The function type is integer.
- argument-1
- Must be of class
alphabetic, alphanumeric, or national
.
argument-1 must contain valid UTF-8 or UTF-16 encoded characters:
- If argument-1 is of class alphabetic or alphanumeric, it must contain valid UTF-8 data.
- If argument-1 is of class national, it must contain valid UTF-16 data.
The returned value is the number of
UTF-8 or UTF-16
characters in argument-1.
Example 1
If
argument-1 is a UTF-8
encoded item and
the UTF-8 argument contains composed characters,
the combining characters are counted individually in determining the
length. For example, when encoded in UTF-8, the Unicode character ä can
be x'C3A4' or x'61CC88'. With either of the UTF-8 characters as argument-1,
the returned values of the ULENGTH function are different.

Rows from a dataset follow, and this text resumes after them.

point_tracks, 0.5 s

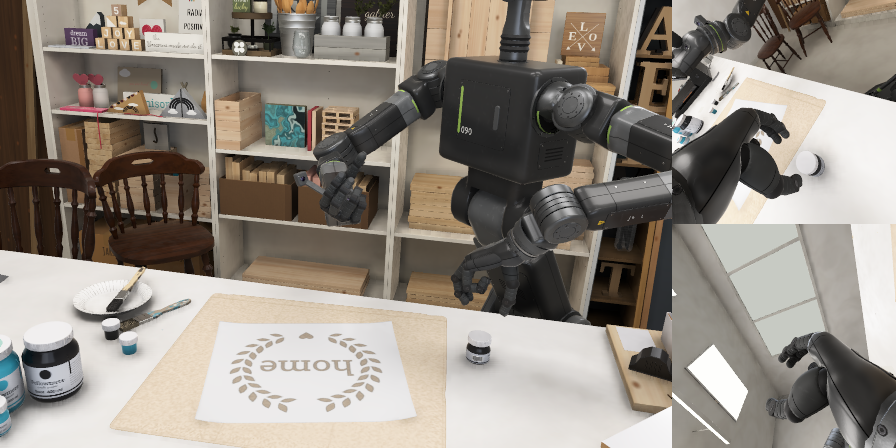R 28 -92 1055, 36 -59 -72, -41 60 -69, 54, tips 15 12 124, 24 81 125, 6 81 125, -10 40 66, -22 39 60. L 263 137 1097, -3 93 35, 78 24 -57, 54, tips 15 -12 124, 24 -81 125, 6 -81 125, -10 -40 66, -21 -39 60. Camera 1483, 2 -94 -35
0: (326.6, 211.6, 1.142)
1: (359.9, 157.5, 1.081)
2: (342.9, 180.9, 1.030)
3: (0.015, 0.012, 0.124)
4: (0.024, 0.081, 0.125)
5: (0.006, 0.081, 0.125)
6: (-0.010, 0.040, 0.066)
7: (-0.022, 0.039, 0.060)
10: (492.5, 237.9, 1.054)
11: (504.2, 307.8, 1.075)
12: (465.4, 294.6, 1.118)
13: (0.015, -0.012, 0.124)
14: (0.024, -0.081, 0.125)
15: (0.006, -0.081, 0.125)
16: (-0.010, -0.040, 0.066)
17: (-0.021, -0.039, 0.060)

See the
following table for details.


Character | Unicode encoding | UTF-8 encoding | Returned value of the ULENGTH function |
---|---|---|---|
ä | U+00E4
(precomposed form,
latin small letter a with diaeresis) |
x'C3A4' | 1 |
U+0061 + U+0308
(canonical decomposition,
latin small letter a + combining diaeresis) |
x'61CC88' | 2 |

Example 2
If argument-1 is a national data item that contains UTF-16 data and argument-1 contains surrogate pairs, each pair of low and high surrogates will be counted as one UTF-16 character. For example, if B is a national item that contains the UTF-16 value x'005400F6006200750072D858DC6B0073' ('Töber𦁫s'), the returned value from ULENGTH(B) will be 7. Character 𦁫 = X'D858DC6B' is counted as one UTF-16 character.